The integration by parts proceeds as follows, varying the two exponents independently to obtain a recursion. An indefinite integral is computed initially, omitting the constant of integration $+ C$ both because this was done historically, and because it drops out when computing the definite integral. One may integrate $\scriptstyle \int x^m (\ln x)^n\; dx$ by taking u = (ln x)n and dv = xm dx, which yields:

\begin{align} \int x^m (\ln x)^n\; dx & = \frac{x^{m+1}(\ln x)^n}{m+1} - \frac{n}{m+1}\int x^{m+1} \frac{(\ln x)^{n-1}}{x} dx \qquad\mbox{(for }m\neq -1\mbox{)}\\ & = \frac{x^{m+1}}{m+1}(\ln x)^n - \frac{n}{m+1}\int x^m (\ln x)^{n-1} dx \qquad\mbox{(for }m\neq -1\mbox{)} \end{align}

(also in the list of integrals of logarithmic functions). This reduces the power on the logarithm in the integrand by 1 (from $n$ to $n-1$) and thus one can compute the integral inductively, as

$\int x^m (\ln x)^n\; dx = \frac{x^{m+1}}{m+1} \cdot \sum_{i=0}^n (-1)^i \frac{(n)_i}{(m+1)^i} (\ln x)^{n-i}$

where (n) i denotes the falling factorial; there is a finite sum because the induction stops at 0, since n is an integer.

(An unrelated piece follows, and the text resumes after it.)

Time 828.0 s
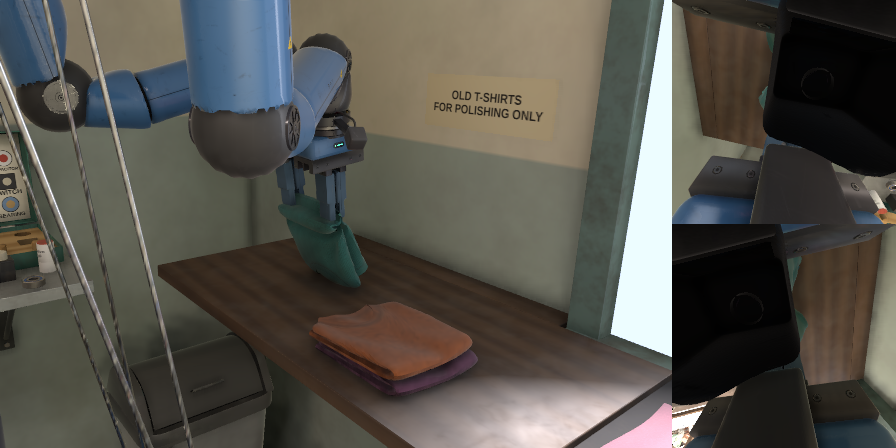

In this case m = n, and they are integers, so

$\int x^n (\ln x)^n\; dx = \frac{x^{n+1}}{n+1} \cdot \sum_{i=0}^n (-1)^i \frac{(n)_i}{(n+1)^i} (\ln x)^{n-i}.$

Integrating from 0 to 1, all the terms vanish except the last term at 1,[note 2] which yields:

$\int_0^1 \frac{x^n (\ln x)^n}{n!}\; dx = \frac{1}{n!}\frac{1^{n+1}}{n+1} (-1)^n \frac{(n)_n}{(n+1)^n} = (-1)^n (n+1)^{-(n+1)}.$

From a modern point of view, this is (up to a scale factor) equivalent to computing Euler's integral identity for the Gamma function, $\Gamma(n+1) = n!\,$ on a different domain (corresponding to changing variables by substitution), as Euler's identity itself can also be computed via an analogous integration by parts.

## Notes

1. ^ Incorrect unless one is working over a field or unital commutative ring of prime characteristic n or a factor of n. The correct result is given by the binomial theorem.
2. ^ All the terms vanish at 0 because $\scriptstyle\lim_{x \to 0^+} x^m (\ln x)^n \, = \, 0$ by l'Hôpital's rule (Bernoulli omitted this technicality), and all but the last term vanish at 1 since ln(1) = 0.